Hallo Experten,
mal angenommen ein unverheiratetes Paar trennt sich, die Kinder leben bei der Mutter, sind aber in der privaten Krankenversicherung des Vaters mitversichert.
Mutter heiratet wieder und der Vater der Kinder stirbt.
Können die Kinder nun in der gesetzlichen Krankenversicherung des Ehemanns der Mutter Familienversichert werden?
Danke für die Antworten und liebe Grüße
Bastett
Hallo,
Rentenbeginn der Kinder bei Tod des Vaters - Halbweisenrente - dann gilt 90% der 2ten Hälfte des Erwerbslebens gesetzlich pflichtversichert begründet KVdR! - also eher Nein! - aber Zuschuss BfA zur PKV.
Kein rentenanspruch - kein Einkommen - dann ja! Außer LV und Auszahlung - Zinseinnahmen über Grenze - dann kein Anspruch!
Also mir ist die Frage zu pauschal - da könnte man wieder einen Roman schreiben.
Das muss man genau analysieren, wer wann welche Ansprüche an wen hat!
Thorulf Müller
Honorarberater
CreInPhan
[email protected]
Hallo,
wenn die Rente der Kinder 345,00 € nicht übersteigt, haben die
Kinder Anspruch auf kostenlose Familienversicherung bei der Mutter.
Es ist sowieso seltsam, dass die Kinder überhaupt in der PKV waren -
normalerweise „zählt“ der Vater im sozialversicherungsrechtlichen
Sinne nicht, wenn keine Ehe vorlag. Demnach hätten die Kinder eigentlich
immer kostenfrei bei der Mutter mitversichert werden können.
Das mit dem Familienhilfeanspruch hängt grundsätzlich immer mit
der Höhe des Einkommens oder mit einer vorrangigen Versicherungspflicht
zusammen - Beispiele:
- Rente (ohne Versicherungspflicht) 300,00 € - Fam.-Vers.: ja
- Rente (mit " " ) 300,00 € - Fam.-Vers.: nein
- Azubi 300,00 € - Fam.-Vers. : nein
usw.
Gruss
Günter Czauderna
Mutter war/ist in einer PKV
Hallo,
Rentenbeginn der Kinder bei Tod des Vaters - Halbweisenrente -
dann gilt 90% der 2ten Hälfte des Erwerbslebens gesetzlich
pflichtversichert begründet KVdR! - also eher Nein! - aber
Zuschuss BfA zur PKV.
Kein rentenanspruch - kein Einkommen - dann ja! Außer LV und
Auszahlung - Zinseinnahmen über Grenze - dann kein Anspruch!
Danke für die Antworten, die wieder zu mehr Fragen führen,
Die Mutter wäre in eine PKV, der jetzige Ehemann allerdings in der GKV.
Deshalb die Frage, ob die Kinder, nun in die GKV vom Ehemann der Mutter, (Jetzt Stiefvater) aufgenommen werden können oder nicht.
Was für ein Rentenanspruch könnte betehen? Was hat das mit der KV zu tun? Der Vater war nie Rentenversichert.
Danke nochmals
Bastett
Hallo,
jetzt wird es aber etwas nervig.
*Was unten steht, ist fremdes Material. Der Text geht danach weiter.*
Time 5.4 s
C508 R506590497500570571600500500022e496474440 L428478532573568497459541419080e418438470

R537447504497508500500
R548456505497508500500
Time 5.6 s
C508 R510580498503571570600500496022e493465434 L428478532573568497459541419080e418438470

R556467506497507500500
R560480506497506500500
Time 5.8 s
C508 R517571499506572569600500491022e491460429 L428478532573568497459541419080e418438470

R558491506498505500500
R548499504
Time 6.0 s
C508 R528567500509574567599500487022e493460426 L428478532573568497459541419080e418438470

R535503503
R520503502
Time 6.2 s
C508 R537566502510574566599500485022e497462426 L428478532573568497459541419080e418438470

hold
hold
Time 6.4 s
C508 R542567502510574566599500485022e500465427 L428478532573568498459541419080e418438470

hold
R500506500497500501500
Was war denn nun und weshalb hatte der Vater keinen Rentenanspruch.
man kann solch komplexen Fragen nicht vereinfacht stellen.
Das ist klassisch ein Fall für Beratung!
Wann hat wer was gemacht und welche Ansprüche hat er erworben!! Das müsste ersteinmal auf den Tisch und dann kann man eine vernünftige Antwort geben.
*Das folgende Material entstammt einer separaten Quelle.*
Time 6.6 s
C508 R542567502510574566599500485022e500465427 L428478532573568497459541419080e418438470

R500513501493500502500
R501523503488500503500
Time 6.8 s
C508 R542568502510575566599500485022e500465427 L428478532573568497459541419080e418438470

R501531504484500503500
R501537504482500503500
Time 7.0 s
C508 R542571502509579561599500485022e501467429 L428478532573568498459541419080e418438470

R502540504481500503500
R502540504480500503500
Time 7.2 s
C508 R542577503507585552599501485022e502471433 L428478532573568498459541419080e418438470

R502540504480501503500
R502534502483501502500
Wenn der Steifvater in GKV und die leibliche Mutter in PKV, dann kein Anspruch auf fam.Vers. - außer bei Adoption und dann nur wenn alle anderen Voraussetzungen (Einkommen) erfüllt!
Viele Grüße
Thorulf Müller
[email protected]
Hallo,
wenn der Vater in der GKV war und die Kinder dort mitversichert waren,
der Vater dann stirbt, dann haben die Kinder ein Beitrittsrecht
zur GKV.
Gruss
Günter Czauderna
PS: Im übrigen gebe ich Thorulf recht !!